Last year, President Obama signed the Achieving a Better Life Experience (ABLE) Act into law. The ABLE Act created a new type of savings account designed to help people with disabilities save money without risking their eligibility for government benefits.
The Internal Revenue Service (IRS) has proposed some regulatory rules governing how the new program will run. The rules have been posted at the Federal Register for public comment before they become official.
Among other things, the rules would require:
- At the time the ABLE Act account is created, the beneficiary must provide evidence that they have a disability, such as a disability benefit verification letter from the Social Security Administration, or a diagnosis signed by a physician.

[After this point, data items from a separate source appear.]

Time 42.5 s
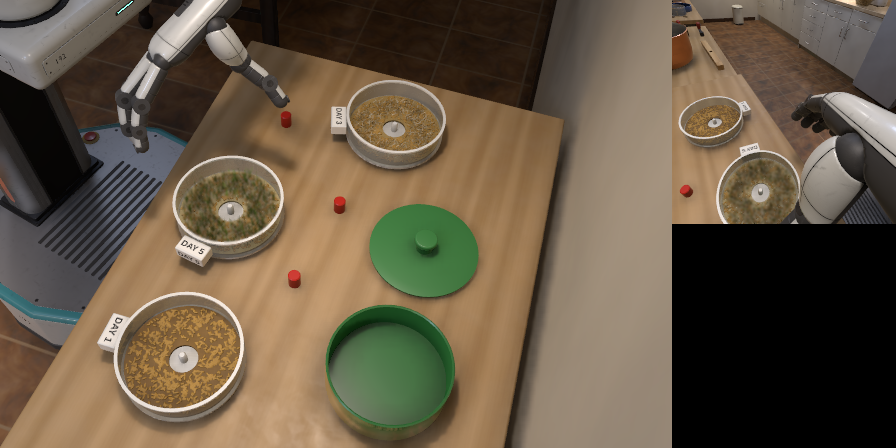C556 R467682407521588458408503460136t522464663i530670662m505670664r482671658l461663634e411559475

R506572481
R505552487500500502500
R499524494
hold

- According to the ABLE Act, the account must be used for "qualified disability expenses." The proposed IRS regulations interpret the term broadly, to include basic living expenses related to maintaining or improving health, independence, or quality of life. Qualified disability expenses would not be limited to medical necessities.
If this issue is important to you, you can read the proposed regulations and share your thoughts at the Federal Register here: https://www.federalregister.gov/articles/2015/06/22/2015-15280/guidance-under-section-529a-qualified-able-programs
The IRS has specifically requested comments on what types of expenses should be considered "qualified disability expenses" and under what circumstances. However, people are welcome to comment on any area of the regulations.